The National Health Security Office (NHSO), which operates the 30-baht “Gold Card” universal healthcare scheme, is accelerating efforts to resolve budgetary challenges affecting inpatient services and will submit its proposals to its board on Nov 3.
A key measure involves scrapping the retrospective “re-run” calculation method used to reimburse hospitals, which, over the past 10 months, has caused confusion and financial strain across the healthcare system.
NHSO executives acknowledged shortcomings in management and have scheduled a follow-up meeting with the Ministry of Public Health (MOPH) on Oct 29 to align corrective actions.
Dr Jadej Thammatacharee, secretary-general of the NHSO, said yesterday that a joint meeting had been held with the MOPH, attended by representatives from regional and community hospitals as well as provincial public health offices.
Co-chaired by senior officials from both agencies, the meeting followed the collaborative framework established by the public health minister and the ministry’s permanent secretary.
Six key resolutions were adopted and will guide the NHSO’s next steps.
One immediate decision is the cancellation of the re-run calculation method for inpatient services between Sept 16 last year and July 31 this year.
The NHSO will instead use actual relative weight (RW) values to calculate payments for the remaining months of the 2025 fiscal year, ensuring fairer and more transparent compensation, particularly for hospitals under the Office of the Permanent Secretary of the MOPH.
Dr Jadej added that the NHSO will publicly disclose remaining budgets for the 2025 fiscal year across all funds to promote transparency and shared decision-making. Any future adjustments to payment criteria will require mutual agreement between the NHSO and MOPH, with input from the Health Economics Division and healthcare providers.
Regarding the central budget currently under review by the cabinet, he said that once the budget is approved, the allocation will be jointly discussed and agreed upon by both NHSO and MOPH.
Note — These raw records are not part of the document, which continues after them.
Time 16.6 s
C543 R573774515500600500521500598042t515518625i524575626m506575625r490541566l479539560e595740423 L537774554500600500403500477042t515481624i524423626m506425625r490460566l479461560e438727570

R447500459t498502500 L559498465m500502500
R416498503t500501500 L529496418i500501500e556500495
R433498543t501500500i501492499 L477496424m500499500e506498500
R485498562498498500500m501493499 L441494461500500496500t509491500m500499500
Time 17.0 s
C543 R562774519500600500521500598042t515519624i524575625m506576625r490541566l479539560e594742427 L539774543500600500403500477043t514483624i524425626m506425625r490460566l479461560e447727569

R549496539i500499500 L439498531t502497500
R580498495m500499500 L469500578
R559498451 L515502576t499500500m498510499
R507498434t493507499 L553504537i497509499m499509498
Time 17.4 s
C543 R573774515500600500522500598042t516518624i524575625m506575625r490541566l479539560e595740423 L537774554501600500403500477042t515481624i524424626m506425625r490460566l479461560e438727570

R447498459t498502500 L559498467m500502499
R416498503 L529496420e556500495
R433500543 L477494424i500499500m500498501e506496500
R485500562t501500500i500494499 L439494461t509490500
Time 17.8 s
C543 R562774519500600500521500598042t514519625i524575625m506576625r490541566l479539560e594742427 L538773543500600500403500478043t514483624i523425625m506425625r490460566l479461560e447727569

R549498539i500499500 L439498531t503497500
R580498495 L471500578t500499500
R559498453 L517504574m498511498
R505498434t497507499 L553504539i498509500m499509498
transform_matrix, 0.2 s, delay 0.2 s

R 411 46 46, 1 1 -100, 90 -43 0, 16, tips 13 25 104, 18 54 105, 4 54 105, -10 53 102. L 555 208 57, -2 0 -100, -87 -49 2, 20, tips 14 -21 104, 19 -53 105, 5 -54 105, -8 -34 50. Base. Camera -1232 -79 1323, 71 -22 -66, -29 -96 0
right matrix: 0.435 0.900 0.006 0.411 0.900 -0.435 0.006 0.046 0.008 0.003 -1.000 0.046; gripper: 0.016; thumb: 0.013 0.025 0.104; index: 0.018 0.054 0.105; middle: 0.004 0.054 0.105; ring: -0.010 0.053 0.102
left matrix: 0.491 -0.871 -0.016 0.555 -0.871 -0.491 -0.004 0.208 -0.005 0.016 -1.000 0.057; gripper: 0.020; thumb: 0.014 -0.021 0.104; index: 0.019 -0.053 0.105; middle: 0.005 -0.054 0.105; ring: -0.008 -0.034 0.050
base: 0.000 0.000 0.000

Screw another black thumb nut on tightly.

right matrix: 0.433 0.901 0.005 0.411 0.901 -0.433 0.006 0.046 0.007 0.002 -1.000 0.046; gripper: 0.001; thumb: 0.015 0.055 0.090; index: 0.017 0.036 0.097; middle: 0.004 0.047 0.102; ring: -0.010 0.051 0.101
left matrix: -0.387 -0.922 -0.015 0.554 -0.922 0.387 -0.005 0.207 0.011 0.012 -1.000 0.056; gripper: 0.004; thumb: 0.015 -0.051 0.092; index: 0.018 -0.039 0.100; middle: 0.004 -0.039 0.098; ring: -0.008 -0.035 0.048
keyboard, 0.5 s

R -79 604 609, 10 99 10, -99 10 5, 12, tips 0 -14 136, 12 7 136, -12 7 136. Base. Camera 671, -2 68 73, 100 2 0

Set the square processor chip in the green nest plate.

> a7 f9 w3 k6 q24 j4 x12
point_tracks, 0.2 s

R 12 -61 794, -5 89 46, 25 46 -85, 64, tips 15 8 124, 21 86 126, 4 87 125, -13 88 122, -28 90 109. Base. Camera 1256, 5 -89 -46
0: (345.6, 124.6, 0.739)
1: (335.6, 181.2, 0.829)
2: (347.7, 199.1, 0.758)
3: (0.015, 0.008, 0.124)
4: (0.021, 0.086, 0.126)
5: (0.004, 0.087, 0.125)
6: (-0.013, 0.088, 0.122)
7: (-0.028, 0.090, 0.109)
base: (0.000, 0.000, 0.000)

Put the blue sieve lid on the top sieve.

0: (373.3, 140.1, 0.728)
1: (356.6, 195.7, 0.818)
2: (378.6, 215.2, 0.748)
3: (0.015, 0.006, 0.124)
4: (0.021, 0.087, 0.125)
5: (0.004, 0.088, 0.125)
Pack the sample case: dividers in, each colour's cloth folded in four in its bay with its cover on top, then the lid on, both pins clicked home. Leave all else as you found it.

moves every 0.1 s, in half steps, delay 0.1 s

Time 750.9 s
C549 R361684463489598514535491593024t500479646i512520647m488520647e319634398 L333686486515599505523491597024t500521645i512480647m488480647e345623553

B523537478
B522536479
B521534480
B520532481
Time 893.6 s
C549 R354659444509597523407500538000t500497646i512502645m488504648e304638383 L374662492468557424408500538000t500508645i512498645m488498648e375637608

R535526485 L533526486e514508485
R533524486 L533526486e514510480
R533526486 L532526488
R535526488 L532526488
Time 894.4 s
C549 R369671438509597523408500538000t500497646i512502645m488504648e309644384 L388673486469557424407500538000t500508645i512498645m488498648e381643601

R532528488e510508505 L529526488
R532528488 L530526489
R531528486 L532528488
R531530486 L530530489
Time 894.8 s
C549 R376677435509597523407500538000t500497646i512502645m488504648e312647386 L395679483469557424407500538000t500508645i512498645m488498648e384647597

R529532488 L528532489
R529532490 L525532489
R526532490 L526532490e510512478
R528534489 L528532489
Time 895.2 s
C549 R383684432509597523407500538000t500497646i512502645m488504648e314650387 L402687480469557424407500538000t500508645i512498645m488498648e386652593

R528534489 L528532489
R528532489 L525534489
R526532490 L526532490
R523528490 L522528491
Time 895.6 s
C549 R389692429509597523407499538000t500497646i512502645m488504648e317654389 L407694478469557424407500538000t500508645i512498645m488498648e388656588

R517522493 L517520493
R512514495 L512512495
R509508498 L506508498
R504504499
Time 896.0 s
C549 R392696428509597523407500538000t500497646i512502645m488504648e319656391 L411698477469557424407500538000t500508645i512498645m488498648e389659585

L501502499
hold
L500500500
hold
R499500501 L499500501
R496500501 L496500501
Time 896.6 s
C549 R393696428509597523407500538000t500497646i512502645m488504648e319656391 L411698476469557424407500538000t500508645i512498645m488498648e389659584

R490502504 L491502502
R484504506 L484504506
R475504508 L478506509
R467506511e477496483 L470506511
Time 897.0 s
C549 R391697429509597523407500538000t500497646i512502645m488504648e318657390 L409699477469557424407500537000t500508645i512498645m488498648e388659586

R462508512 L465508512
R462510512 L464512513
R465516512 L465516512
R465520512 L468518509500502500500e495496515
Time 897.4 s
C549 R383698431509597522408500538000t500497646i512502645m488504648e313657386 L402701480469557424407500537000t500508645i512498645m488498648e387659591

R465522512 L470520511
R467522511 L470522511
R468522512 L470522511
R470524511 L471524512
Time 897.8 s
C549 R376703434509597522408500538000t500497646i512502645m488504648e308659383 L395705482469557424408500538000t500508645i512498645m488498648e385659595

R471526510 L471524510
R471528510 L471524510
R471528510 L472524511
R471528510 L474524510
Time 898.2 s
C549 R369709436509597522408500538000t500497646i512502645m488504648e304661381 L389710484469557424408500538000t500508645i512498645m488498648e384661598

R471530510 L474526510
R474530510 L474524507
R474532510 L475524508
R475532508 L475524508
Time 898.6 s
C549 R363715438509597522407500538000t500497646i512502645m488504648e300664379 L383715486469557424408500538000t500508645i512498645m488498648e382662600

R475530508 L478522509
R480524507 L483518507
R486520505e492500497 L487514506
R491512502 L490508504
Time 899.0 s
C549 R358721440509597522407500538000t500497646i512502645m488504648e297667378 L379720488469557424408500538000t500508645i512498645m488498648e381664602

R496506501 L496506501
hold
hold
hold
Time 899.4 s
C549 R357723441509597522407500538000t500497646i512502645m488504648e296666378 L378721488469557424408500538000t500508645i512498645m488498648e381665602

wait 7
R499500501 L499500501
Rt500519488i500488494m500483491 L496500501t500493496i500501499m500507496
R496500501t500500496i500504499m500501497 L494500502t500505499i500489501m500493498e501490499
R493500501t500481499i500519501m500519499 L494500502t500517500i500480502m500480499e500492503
The NHSO, later on, issued a statement dismissing rumours circulating on social media that only a handful of private hospitals remain in the scheme.
Dr Attaporn Limpanyalert, NHSO spokesman, clarified that 290 private hospitals are still participating, including 22 registered for primary care, permanent care, and transfer services.
Additionally, 13,493 clinics remain part of the network, comprising 887 general clinics, 1,913 dental clinics, 3,900 drugstores, 5,489 nursing clinics, 710 Thai traditional medicine clinics, 370 physical therapy clinics, 224 medical laboratories and 227 community clinics.
He stressed that private hospitals continue to cooperate with the NHSO, reflecting strong collaboration in maintaining health security for over 47 million Gold Card holders.
Earlier on Wednesday, Public Health Minister Pattana Promphat reaffirmed the government’s commitment to resolving financial shortfalls through inter-agency cooperation while maintaining service standards.
He dismissed calls for major NHSO reform, noting that the system remains fundamentally sound but requires operational improvements. “We won’t conceal any problem. Everything must be resolved with transparency,” he said.
Prime Minister Anutin Charnvirakul has also directed the allocation of central government funds to support the NHSO’s universal healthcare scheme, as several state hospitals face liquidity shortages.
Delayed reimbursements have already prompted some private hospitals to withdraw from the programme, while cost-cutting measures, such as the use of second-choice medications, have sparked public concern.